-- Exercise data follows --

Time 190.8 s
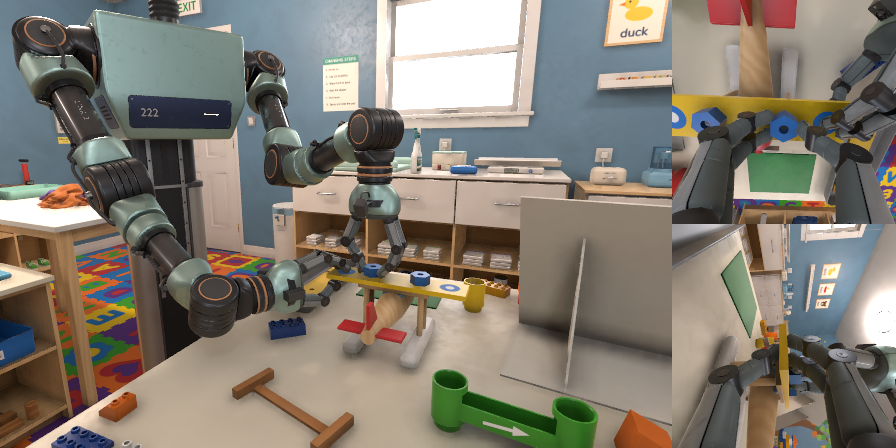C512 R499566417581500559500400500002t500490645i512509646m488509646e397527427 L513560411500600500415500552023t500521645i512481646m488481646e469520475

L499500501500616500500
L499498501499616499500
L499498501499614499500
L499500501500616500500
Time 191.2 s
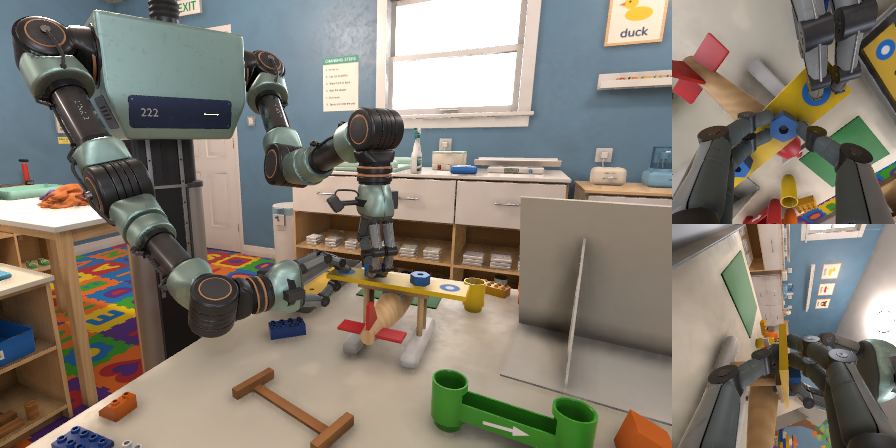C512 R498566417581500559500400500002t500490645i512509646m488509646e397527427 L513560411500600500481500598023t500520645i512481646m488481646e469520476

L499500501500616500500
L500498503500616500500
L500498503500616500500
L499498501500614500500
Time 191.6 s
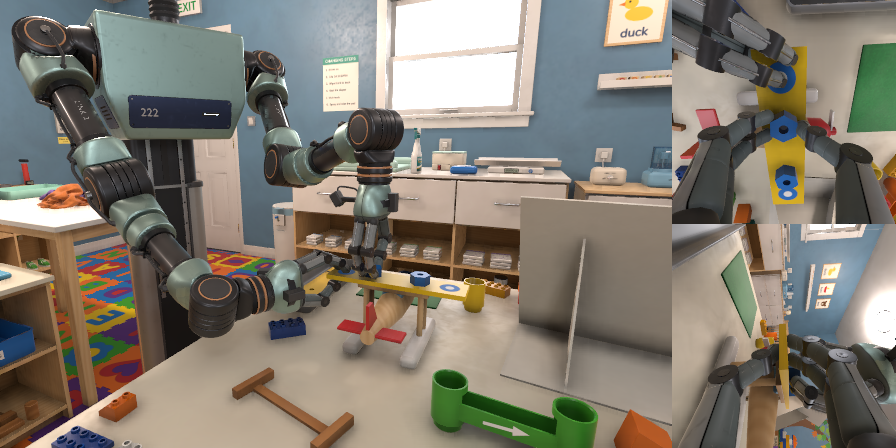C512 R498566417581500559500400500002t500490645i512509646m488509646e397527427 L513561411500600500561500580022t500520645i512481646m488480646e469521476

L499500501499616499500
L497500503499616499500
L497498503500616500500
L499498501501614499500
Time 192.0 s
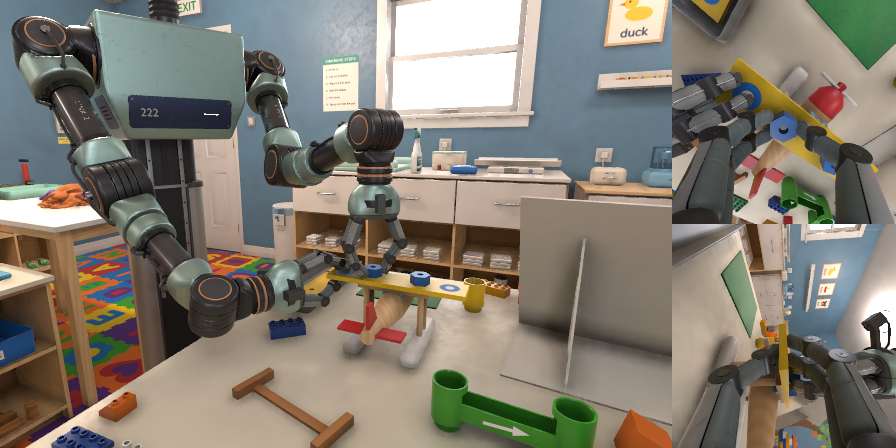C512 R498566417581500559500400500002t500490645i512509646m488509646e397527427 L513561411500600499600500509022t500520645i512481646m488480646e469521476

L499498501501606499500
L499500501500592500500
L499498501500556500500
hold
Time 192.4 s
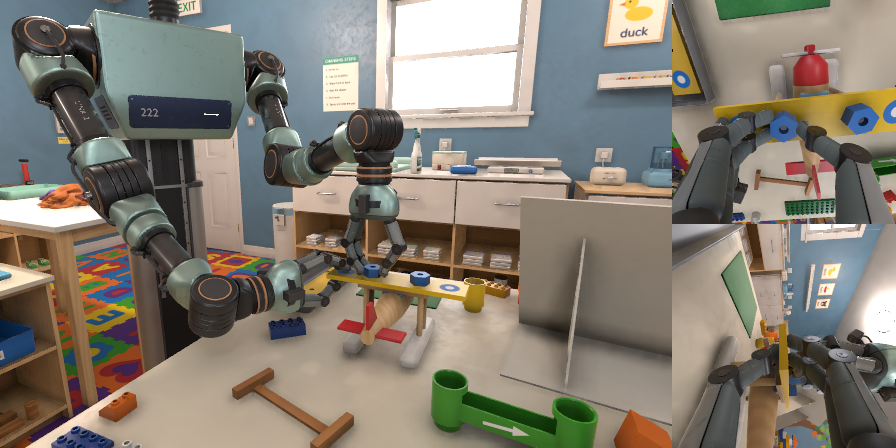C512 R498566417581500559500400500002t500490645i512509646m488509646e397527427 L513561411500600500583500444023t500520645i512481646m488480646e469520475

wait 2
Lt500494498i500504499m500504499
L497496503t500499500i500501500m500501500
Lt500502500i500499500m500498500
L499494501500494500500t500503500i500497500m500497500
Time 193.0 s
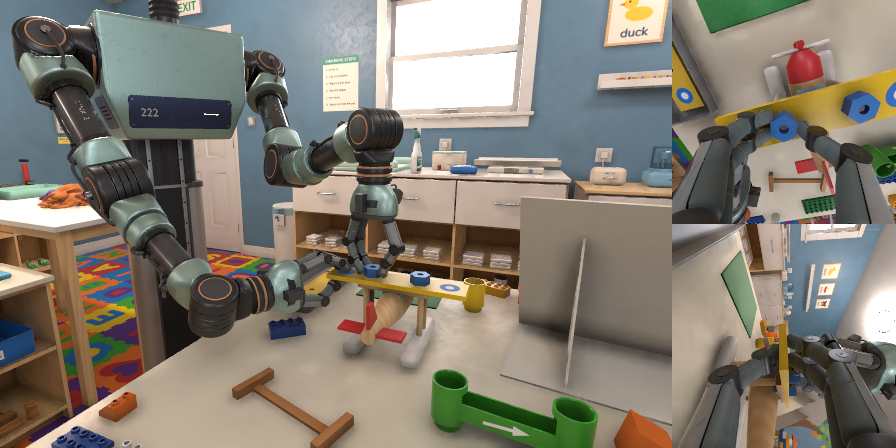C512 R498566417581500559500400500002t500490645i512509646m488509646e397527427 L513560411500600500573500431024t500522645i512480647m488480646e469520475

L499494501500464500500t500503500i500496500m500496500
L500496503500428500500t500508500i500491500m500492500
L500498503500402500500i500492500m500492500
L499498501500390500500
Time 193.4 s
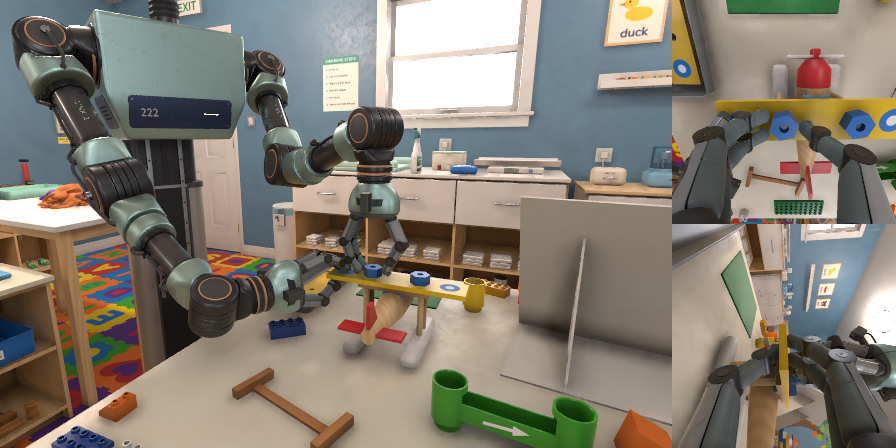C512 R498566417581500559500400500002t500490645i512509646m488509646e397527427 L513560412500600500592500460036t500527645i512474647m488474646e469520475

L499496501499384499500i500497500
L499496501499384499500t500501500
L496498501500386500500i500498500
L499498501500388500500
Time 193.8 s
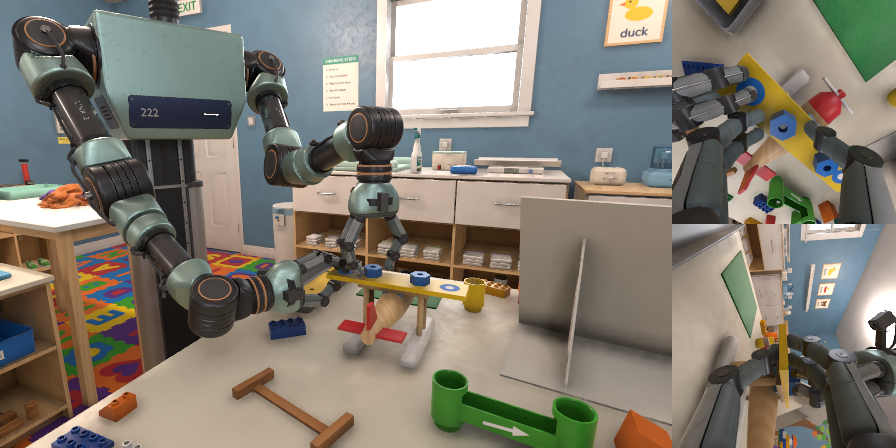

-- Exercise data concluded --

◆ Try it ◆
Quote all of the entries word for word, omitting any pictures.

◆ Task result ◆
Time 190.8 s
C512 R499566417581500559500400500002t500490645i512509646m488509646e397527427 L513560411500600500415500552023t500521645i512481646m488481646e469520475

L499500501500616500500
L499498501499616499500
L499498501499614499500
L499500501500616500500
Time 191.2 s
C512 R498566417581500559500400500002t500490645i512509646m488509646e397527427 L513560411500600500481500598023t500520645i512481646m488481646e469520476

L499500501500616500500
L500498503500616500500
L500498503500616500500
L499498501500614500500
Time 191.6 s
C512 R498566417581500559500400500002t500490645i512509646m488509646e397527427 L513561411500600500561500580022t500520645i512481646m488480646e469521476

L499500501499616499500
L497500503499616499500
L497498503500616500500
L499498501501614499500
Time 192.0 s
C512 R498566417581500559500400500002t500490645i512509646m488509646e397527427 L513561411500600499600500509022t500520645i512481646m488480646e469521476

L499498501501606499500
L499500501500592500500
L499498501500556500500
hold
Time 192.4 s
C512 R498566417581500559500400500002t500490645i512509646m488509646e397527427 L513561411500600500583500444023t500520645i512481646m488480646e469520475

wait 2
Lt500494498i500504499m500504499
L497496503t500499500i500501500m500501500
Lt500502500i500499500m500498500
L499494501500494500500t500503500i500497500m500497500
Time 193.0 s
C512 R498566417581500559500400500002t500490645i512509646m488509646e397527427 L513560411500600500573500431024t500522645i512480647m488480646e469520475

L499494501500464500500t500503500i500496500m500496500
L500496503500428500500t500508500i500491500m500492500
L500498503500402500500i500492500m500492500
L499498501500390500500
Time 193.4 s
C512 R498566417581500559500400500002t500490645i512509646m488509646e397527427 L513560412500600500592500460036t500527645i512474647m488474646e469520475

L499496501499384499500i500497500
L499496501499384499500t500501500
L496498501500386500500i500498500
L499498501500388500500
Time 193.8 s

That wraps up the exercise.